Thank you again, Morten. In the libquadmath path of the gcc 4.6.1 source files tree I found a strtod_I.c file that has been changed this February. This might explain why the gcc version 4.6.1 published in June gets things right. I yet have not looked into the diffs... and to be honest, that code seems to be above my C horizon. We agree on the fact that IEEE doubles correspond to a finite decimal fraction. I once did a linear regression of the number of significant decimal figures (NSDF) on the leading power of 2 (LPof2) of an IEEE DP (sdev of the reg. coefficients in brackets): If LPof2 >= 52 Then NSDF = 3,01035E-1(3,3E-5) · LPof2 + 7,98E-1(2,0E-2) Else NSDF = -6,98974E-1(3,1E-5) · LPof2 + 5,2799E+1(1,7E-2) For example, this yields NSDF = 767 for Pof2 = -1022 (leading exponent of smallest normalised DP) and SDF = 803 for Pof2 = -1074 (least significant bit of smallest normalised DP). So n digits are more than are sufficient to hold 2^(-n). I double checked the NSDF values by calculating them in XL/xNumbers as well as in Python using the mpmath package. The problem imho is the conversion from a decimal fraction into a binary one, because a finite decimal fraction may correspond to an infinite binary fraction. I do not know whether number theory can show that only binary periods of finite length might occur so that a finite binary fraction contains all the information of the true infinite one.

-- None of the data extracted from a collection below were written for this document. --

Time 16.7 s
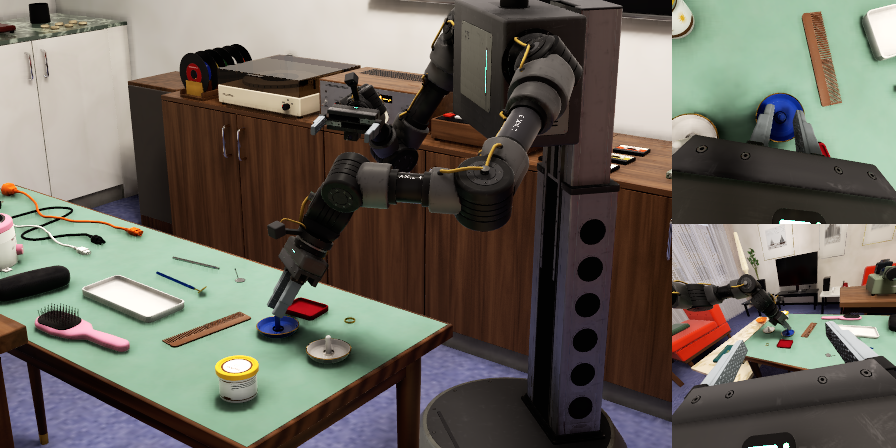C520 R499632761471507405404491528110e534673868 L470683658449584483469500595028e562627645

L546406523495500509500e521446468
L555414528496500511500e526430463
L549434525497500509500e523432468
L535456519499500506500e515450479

Any rational number can be written as a finite or repeating fraction independent from the base. The proof that you always get a repeating (possibly repeating 0s, ie. finite) does not depend on the base used fore representation.
Thank you Andreas, I now understand that it is possible to decide whether a finite decimal number is a "tie" even in the binary system using only a finite number of bits. I noticed that somewhere in the source code the number extracted from a string was transformed into a rational number having a power of 10 as denominator. Of course, then a hardware or software implementation specified by IEEE need only operate on bits and thus is much faster than the "brute force" software implementation using extended decimal numbers which I applied to obtain the 80 bit mantissa.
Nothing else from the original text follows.